Numerous motor homes and campers parked in neat rows flew a flag for Earnhardt and one for the Earnhardt Jr., who drives for one of three Winston Cup teams owned by his father’s company, Dale Earnhardt Inc.

“Since Earnhardt isn’t there, we’ll pull for Dale Jr. and his team,” said Dan Storosko, who also drove down from Ontario, Canada, where he said NASCAR racing has an enormous following. “I think the fans are looking for a leader, and they want to make him a leader like his father was.”

Others said they would also support Michael Waltrip and Steve Park, who drive the other two Winston Cup cars owned by Dale Earnhardt Inc., now headed by Earnhardt’s wife, Teresa.

Thousands made pilgrimages this week from the speedway to the massive complex on N.C. 136 near Mooresville.

Orlosky and Donna Yetter, also of Reading, Pa., stood in line for 112 hours waiting to get inside the part of the business open to the public, which includes displays and memorabilia on sale in the gift shop.
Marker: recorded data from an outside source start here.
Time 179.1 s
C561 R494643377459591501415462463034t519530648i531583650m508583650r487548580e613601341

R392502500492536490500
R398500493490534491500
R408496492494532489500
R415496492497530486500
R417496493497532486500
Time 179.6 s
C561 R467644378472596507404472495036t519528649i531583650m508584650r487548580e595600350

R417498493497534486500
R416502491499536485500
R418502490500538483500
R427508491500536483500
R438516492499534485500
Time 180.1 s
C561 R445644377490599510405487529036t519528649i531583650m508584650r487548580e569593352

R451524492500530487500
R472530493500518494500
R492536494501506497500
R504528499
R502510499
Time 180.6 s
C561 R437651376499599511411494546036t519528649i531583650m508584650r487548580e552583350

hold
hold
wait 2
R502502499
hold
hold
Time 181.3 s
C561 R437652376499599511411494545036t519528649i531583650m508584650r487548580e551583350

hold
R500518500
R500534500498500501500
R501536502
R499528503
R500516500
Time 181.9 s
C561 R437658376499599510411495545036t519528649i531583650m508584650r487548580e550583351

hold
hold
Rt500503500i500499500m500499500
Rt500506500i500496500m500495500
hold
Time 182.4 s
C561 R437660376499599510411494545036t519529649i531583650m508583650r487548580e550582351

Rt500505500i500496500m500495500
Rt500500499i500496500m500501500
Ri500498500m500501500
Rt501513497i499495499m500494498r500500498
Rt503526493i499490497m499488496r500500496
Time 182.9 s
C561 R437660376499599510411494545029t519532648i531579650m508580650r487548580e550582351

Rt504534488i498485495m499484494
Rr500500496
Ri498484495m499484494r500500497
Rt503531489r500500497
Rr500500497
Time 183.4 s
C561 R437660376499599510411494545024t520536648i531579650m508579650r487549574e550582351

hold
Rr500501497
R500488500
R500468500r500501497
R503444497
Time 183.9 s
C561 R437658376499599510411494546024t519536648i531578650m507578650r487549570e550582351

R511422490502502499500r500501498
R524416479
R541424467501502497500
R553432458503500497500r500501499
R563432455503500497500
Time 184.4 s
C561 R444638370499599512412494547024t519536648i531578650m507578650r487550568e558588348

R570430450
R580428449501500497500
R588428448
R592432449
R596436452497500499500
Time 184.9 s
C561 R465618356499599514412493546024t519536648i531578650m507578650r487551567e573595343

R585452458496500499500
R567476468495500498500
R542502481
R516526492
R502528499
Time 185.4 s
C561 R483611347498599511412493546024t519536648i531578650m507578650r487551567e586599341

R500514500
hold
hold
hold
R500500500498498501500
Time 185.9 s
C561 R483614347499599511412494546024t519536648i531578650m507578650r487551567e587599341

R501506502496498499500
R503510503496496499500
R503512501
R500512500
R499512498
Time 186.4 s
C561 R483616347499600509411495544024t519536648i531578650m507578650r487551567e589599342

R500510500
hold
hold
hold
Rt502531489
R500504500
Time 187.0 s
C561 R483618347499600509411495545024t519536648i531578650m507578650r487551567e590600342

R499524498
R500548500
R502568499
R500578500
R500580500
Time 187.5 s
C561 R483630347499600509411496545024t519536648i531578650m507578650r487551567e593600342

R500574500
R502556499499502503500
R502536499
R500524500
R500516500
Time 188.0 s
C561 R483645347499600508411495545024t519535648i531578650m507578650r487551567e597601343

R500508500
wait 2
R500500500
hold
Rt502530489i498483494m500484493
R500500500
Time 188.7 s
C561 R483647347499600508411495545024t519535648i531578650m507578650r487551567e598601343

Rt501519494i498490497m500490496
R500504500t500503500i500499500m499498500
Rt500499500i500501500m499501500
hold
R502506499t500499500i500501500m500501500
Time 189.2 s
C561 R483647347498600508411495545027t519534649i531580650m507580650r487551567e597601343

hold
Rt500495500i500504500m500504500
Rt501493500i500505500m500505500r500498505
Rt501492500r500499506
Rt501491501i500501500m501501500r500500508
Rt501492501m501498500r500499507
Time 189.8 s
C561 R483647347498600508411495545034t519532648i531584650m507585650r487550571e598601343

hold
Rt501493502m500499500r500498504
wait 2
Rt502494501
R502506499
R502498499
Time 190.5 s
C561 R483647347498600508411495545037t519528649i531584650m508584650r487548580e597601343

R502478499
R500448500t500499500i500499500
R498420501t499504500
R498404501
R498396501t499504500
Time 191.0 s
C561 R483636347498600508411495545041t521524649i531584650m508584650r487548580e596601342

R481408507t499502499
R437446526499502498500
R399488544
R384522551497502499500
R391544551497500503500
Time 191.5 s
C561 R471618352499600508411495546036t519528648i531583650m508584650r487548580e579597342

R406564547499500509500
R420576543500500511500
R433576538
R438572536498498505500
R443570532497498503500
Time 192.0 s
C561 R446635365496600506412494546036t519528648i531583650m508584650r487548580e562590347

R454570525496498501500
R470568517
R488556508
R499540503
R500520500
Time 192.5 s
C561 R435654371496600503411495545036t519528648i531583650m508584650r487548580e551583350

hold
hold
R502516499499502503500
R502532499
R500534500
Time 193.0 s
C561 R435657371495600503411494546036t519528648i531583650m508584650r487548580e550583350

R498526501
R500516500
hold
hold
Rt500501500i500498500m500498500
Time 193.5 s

This week was to be their honeymoon, but they had to delay the wedding and now count this as a pre-nuptial trip. An Earnhardt fan, Orlosky has been to Concord races six years, but this was his first visit to Earnhardt Inc.

He marveled at the continued outpouring of emotion by Earnhardt’s fans.

“You knew he was a phenomenon,” Orlosky said.“But you didn’t know it was this overwhelming.”

Admiring as they are, fans say they respect the Earnhardt family’s wish for privacy.

“I would be interested in going, but not right now”to pay respects at the driver’s final resting place, which has been kept from the public, said Gary Thomas, who came from Des Moines, Iowa, with four buddies for the race and visited the business Friday.

Thomas volunteered some very unfavorable and unprintable comments about the Orlando Sentinel newspaper’s request to see autopsy photos of Earnhardt.

Bill Woodhall, also of Iowa, said of Earnhardt: “I’ve already seen what he can do, now let’s leave him alone.”

Some fans said they can’t even think about picking one, or even two drivers to favor now that the man they followed around the track every week is gone.

“I don’t think I’ll ever really have a No. 1 guy,” said Reggie Thomas, of Pasadena, Md. “We’ll just come down every year and hope we have a good race and a safe one and root for all the drivers.”

Sitting shirtless in the shade of a rented camper’s roll-out canopy, Thomas said he plans to buy an RV next year, after retiring from UPS. He wants to drive to some of the races out West that he’s never seen in person before.

But they won’t be the same, now, those races. All the NASCAR events he attends, will be missing something, something that equaled racing for a whole lot of fans.

“Everybody keeps looking for that black No. 3 to be out there,”Thomas said. “Then it kind of hits you — it’s not going to be out there any more.”